Optimal Query Allocation in Extractive QA with LLMs: A Learning-to-Defer Framework with Theoretical Guarantees
This addresses the problem of computational inefficiency in extractive QA for resource-constrained environments, offering a scalable solution with theoretical guarantees.
The paper tackles the inefficiency of Large Language Models in extractive question answering by proposing a Learning-to-Defer framework that allocates queries to specialized experts, resulting in enhanced answer reliability and significant computational overhead reduction as demonstrated on SQuADv1, SQuADv2, and TriviaQA datasets.

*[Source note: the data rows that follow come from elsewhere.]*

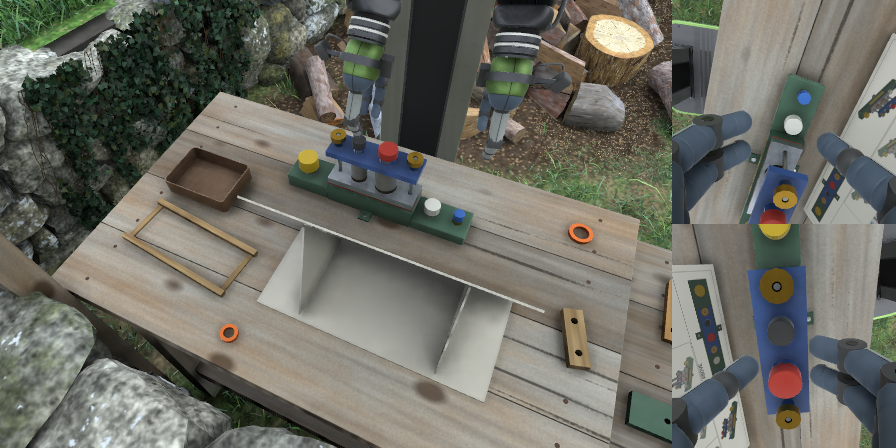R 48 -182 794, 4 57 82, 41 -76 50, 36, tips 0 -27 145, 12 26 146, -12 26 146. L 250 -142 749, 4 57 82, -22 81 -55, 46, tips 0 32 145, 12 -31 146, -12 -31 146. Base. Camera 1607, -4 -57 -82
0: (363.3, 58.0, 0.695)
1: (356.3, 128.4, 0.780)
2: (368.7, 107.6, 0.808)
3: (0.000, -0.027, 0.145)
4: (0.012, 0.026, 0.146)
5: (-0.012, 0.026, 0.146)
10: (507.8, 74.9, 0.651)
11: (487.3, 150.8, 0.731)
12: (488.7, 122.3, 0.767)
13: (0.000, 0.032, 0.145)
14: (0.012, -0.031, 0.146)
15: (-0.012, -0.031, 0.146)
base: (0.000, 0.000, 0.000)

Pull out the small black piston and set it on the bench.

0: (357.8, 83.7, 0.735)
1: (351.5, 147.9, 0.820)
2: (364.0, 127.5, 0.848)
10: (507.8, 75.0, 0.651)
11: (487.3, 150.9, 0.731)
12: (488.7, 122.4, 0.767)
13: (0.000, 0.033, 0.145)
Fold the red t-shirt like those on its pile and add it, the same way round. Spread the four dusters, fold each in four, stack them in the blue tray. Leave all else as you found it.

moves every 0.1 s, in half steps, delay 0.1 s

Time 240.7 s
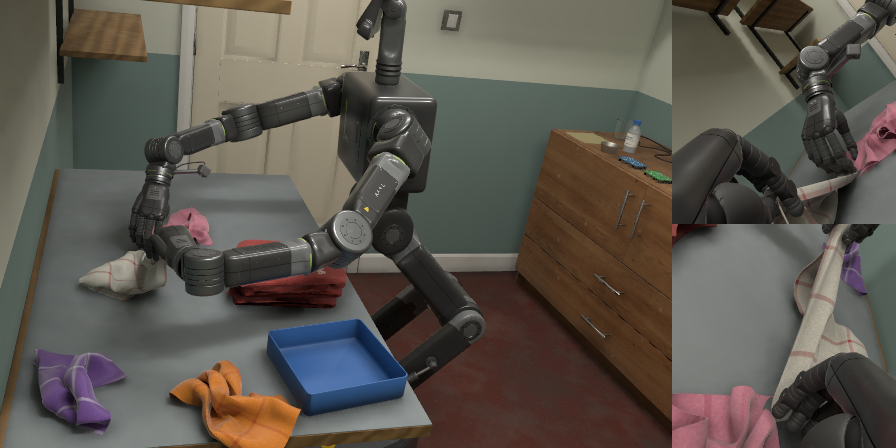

Large Language Models excel in generative tasks but exhibit inefficiencies in structured text selection, particularly in extractive question answering. This challenge is magnified in resource-constrained environments, where deploying multiple specialized models for different tasks is impractical. We propose a Learning-to-Defer framework that allocates queries to specialized experts, ensuring high-confidence predictions while optimizing computational efficiency. Our approach integrates a principled allocation strategy with theoretical guarantees on optimal deferral that balances performance and cost. Empirical evaluations on SQuADv1, SQuADv2, and TriviaQA demonstrate that our method enhances answer reliability while significantly reducing computational overhead, making it well-suited for scalable and efficient EQA deployment.